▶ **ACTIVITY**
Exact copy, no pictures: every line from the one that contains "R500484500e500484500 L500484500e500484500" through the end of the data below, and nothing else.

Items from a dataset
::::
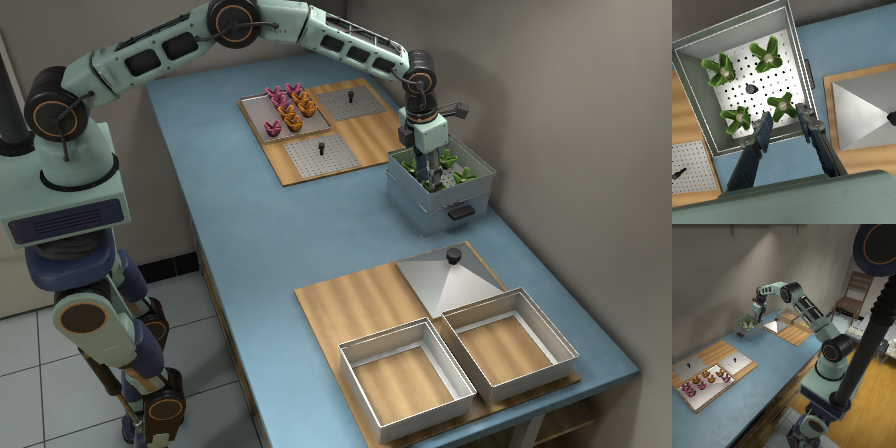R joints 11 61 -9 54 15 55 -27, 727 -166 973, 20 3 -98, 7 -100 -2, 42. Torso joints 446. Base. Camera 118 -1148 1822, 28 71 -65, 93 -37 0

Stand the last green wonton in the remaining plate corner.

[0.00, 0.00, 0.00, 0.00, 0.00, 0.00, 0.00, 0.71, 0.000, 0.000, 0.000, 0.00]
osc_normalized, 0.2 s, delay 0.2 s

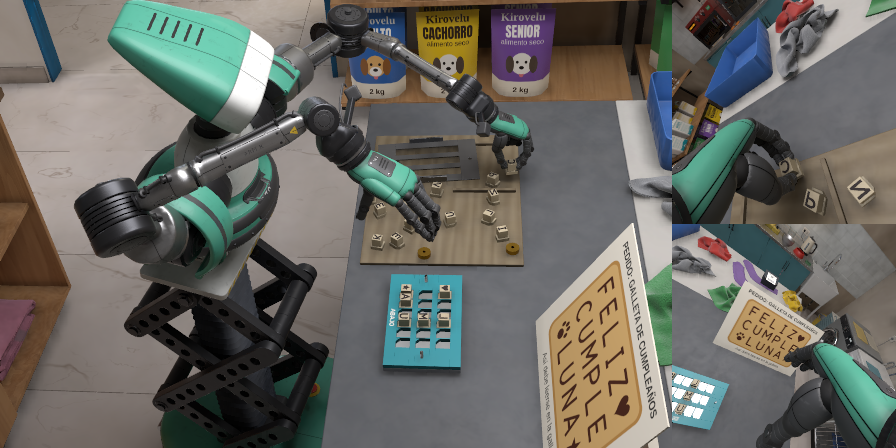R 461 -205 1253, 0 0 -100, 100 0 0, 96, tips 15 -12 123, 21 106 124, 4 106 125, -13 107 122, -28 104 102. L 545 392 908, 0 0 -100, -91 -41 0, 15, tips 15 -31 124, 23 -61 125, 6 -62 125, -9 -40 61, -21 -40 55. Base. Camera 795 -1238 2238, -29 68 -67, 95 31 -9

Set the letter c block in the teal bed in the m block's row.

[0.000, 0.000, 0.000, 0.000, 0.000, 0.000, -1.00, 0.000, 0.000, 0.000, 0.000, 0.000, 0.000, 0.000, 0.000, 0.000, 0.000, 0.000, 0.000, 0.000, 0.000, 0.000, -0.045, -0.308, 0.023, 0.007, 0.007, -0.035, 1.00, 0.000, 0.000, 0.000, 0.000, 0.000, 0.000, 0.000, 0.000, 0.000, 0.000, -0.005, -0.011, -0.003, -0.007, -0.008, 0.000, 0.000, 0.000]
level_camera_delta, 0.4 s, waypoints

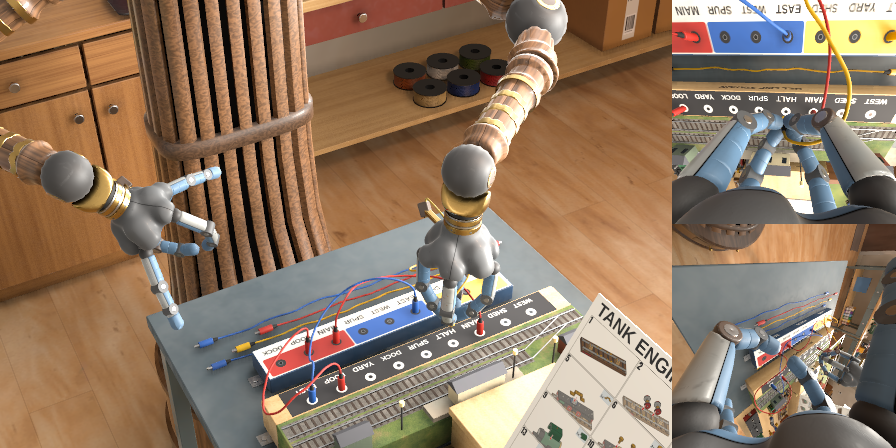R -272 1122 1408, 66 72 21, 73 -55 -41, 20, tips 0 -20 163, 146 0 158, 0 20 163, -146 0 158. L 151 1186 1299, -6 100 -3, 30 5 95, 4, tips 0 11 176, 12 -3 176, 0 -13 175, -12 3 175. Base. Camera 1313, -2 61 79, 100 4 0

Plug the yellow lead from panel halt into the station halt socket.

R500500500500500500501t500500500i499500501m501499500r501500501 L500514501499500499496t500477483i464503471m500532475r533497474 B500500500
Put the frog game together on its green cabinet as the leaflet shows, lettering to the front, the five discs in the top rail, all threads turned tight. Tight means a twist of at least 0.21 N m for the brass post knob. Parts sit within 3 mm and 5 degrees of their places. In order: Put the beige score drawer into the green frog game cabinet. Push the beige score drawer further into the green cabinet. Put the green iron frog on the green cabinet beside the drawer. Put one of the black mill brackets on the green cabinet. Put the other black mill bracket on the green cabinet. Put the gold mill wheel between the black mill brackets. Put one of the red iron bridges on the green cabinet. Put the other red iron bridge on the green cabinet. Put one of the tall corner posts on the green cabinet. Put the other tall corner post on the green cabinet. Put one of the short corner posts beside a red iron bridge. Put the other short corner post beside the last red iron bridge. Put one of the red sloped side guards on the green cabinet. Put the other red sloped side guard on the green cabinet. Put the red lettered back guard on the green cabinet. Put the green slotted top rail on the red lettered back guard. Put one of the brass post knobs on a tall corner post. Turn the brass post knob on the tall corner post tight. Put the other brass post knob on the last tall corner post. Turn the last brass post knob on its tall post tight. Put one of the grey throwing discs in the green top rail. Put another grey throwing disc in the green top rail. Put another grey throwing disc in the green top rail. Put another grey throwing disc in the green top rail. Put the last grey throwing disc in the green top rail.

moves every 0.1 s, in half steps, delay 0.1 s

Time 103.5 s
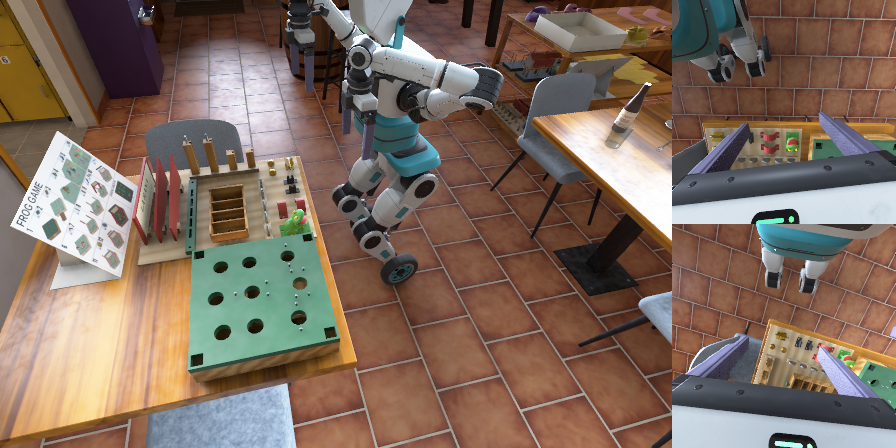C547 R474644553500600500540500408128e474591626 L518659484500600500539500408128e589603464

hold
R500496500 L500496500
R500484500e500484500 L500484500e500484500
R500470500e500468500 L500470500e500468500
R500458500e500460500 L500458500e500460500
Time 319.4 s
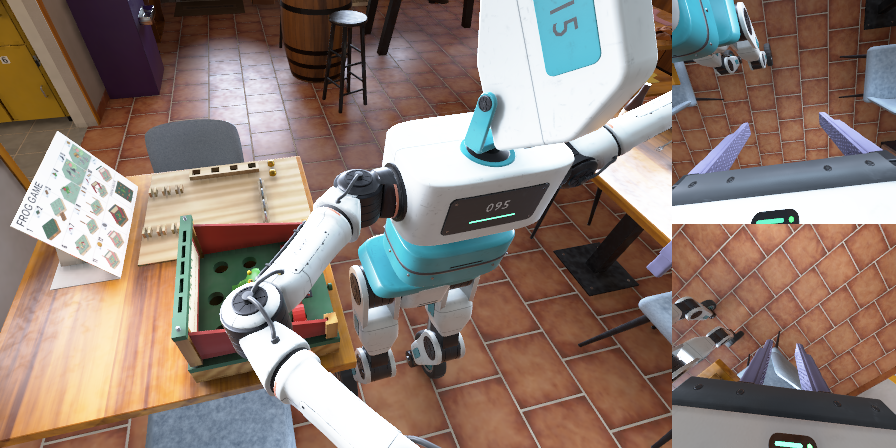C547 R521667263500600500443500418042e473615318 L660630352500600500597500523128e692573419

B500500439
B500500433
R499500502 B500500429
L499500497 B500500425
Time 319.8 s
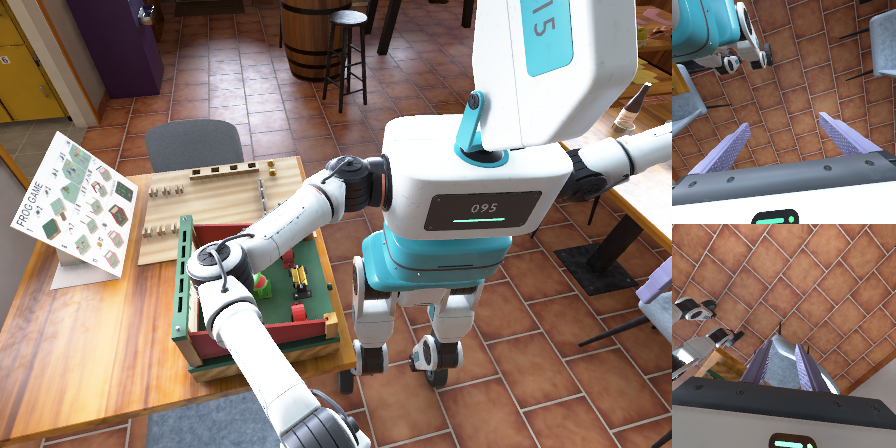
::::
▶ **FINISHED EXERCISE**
R500484500e500484500 L500484500e500484500
R500470500e500468500 L500470500e500468500
R500458500e500460500 L500458500e500460500
Time 319.4 s
C547 R521667263500600500443500418042e473615318 L660630352500600500597500523128e692573419

B500500439
B500500433
R499500502 B500500429
L499500497 B500500425
Time 319.8 s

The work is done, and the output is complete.